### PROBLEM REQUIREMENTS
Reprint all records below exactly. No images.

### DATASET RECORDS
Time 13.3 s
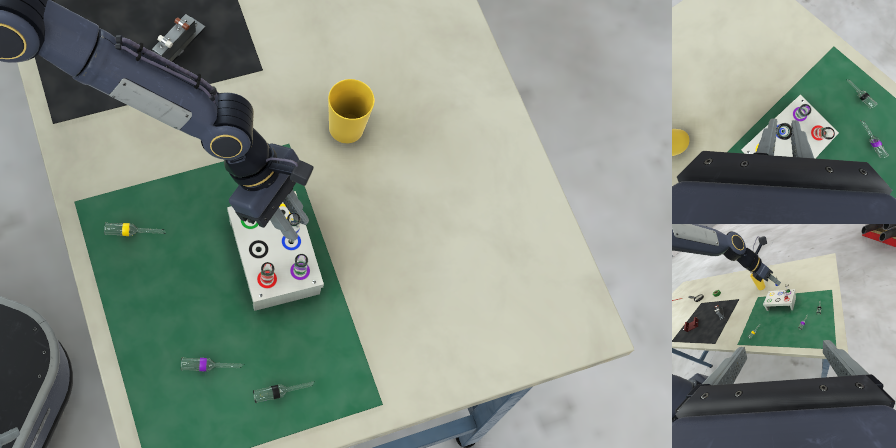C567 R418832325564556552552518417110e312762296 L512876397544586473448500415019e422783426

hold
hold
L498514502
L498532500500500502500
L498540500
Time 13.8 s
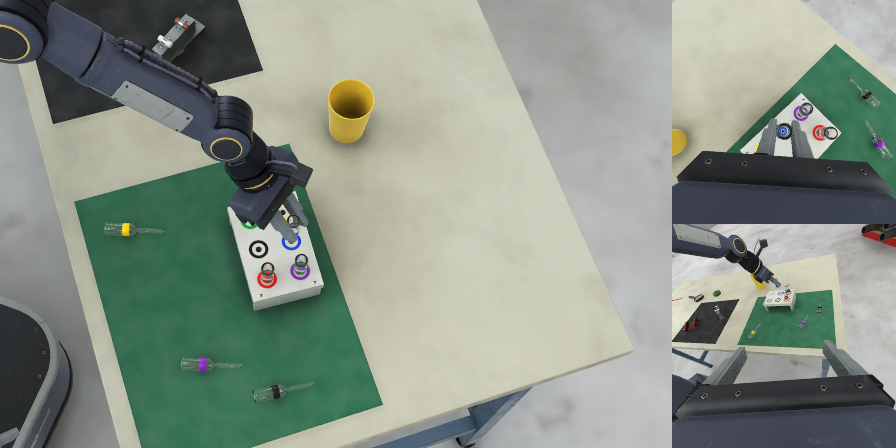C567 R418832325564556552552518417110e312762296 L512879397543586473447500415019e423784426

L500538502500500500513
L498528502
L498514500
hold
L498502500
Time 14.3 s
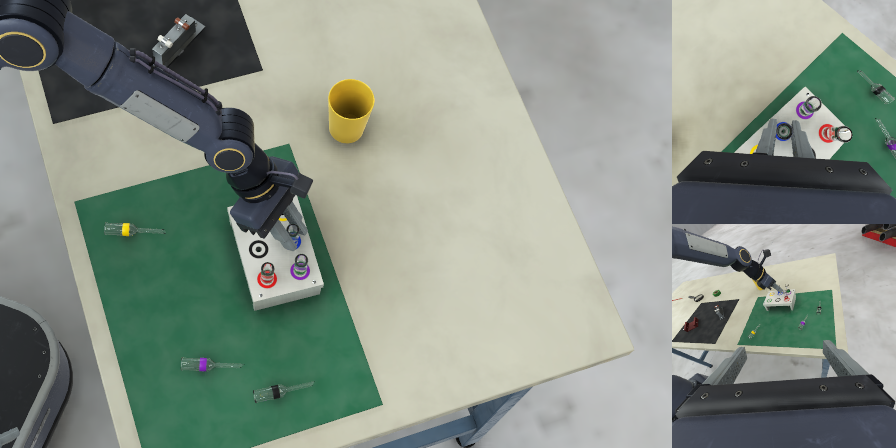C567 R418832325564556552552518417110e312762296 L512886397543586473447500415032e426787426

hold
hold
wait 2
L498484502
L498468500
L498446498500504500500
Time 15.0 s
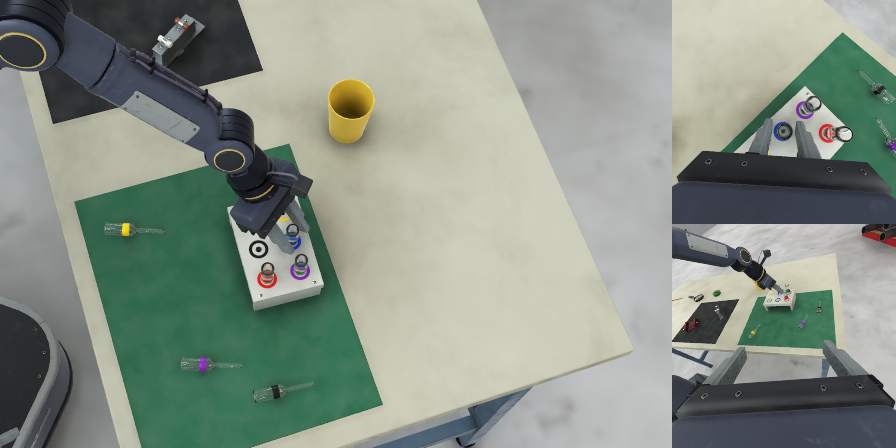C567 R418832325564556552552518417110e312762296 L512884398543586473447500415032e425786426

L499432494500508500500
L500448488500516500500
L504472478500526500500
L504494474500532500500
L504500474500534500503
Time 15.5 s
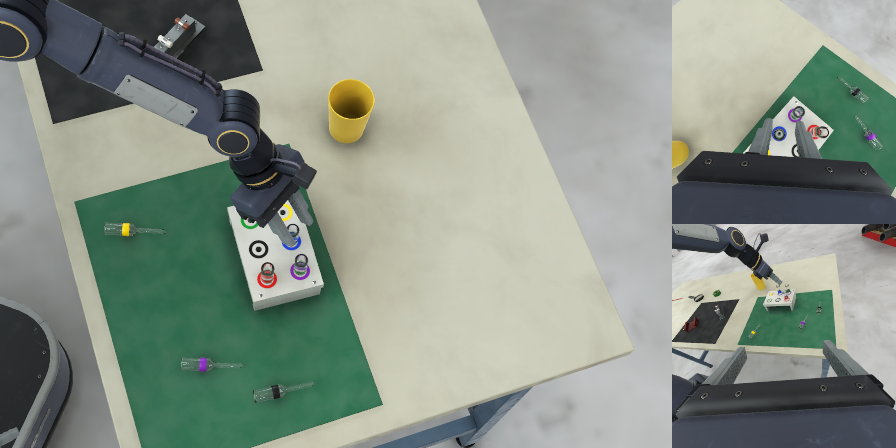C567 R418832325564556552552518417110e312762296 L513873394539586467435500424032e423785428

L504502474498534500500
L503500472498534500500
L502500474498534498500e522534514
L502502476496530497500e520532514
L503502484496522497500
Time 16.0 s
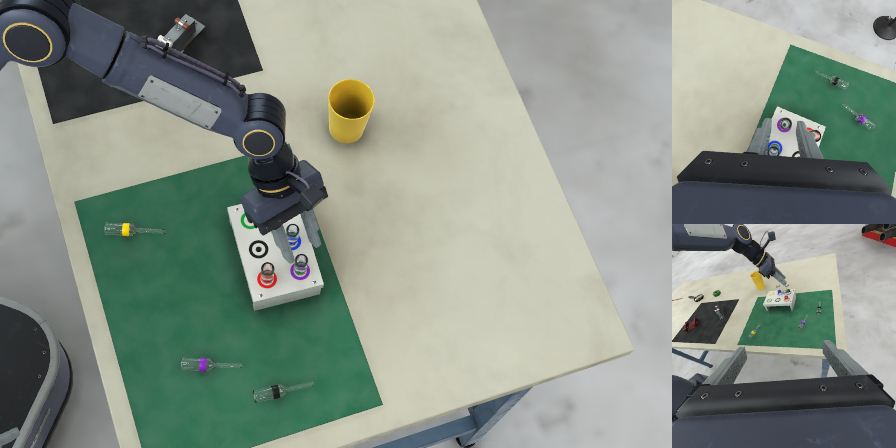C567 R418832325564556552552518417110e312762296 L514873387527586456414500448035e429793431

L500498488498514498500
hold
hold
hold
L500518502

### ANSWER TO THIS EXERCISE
Time 13.3 s
C567 R418832325564556552552518417110e312762296 L512876397544586473448500415019e422783426

hold
hold
L498514502
L498532500500500502500
L498540500
Time 13.8 s
C567 R418832325564556552552518417110e312762296 L512879397543586473447500415019e423784426

L500538502500500500513
L498528502
L498514500
hold
L498502500
Time 14.3 s
C567 R418832325564556552552518417110e312762296 L512886397543586473447500415032e426787426

hold
hold
wait 2
L498484502
L498468500
L498446498500504500500
Time 15.0 s
C567 R418832325564556552552518417110e312762296 L512884398543586473447500415032e425786426

L499432494500508500500
L500448488500516500500
L504472478500526500500
L504494474500532500500
L504500474500534500503
Time 15.5 s
C567 R418832325564556552552518417110e312762296 L513873394539586467435500424032e423785428

L504502474498534500500
L503500472498534500500
L502500474498534498500e522534514
L502502476496530497500e520532514
L503502484496522497500
Time 16.0 s
C567 R418832325564556552552518417110e312762296 L514873387527586456414500448035e429793431

L500498488498514498500
hold
hold
hold
L500518502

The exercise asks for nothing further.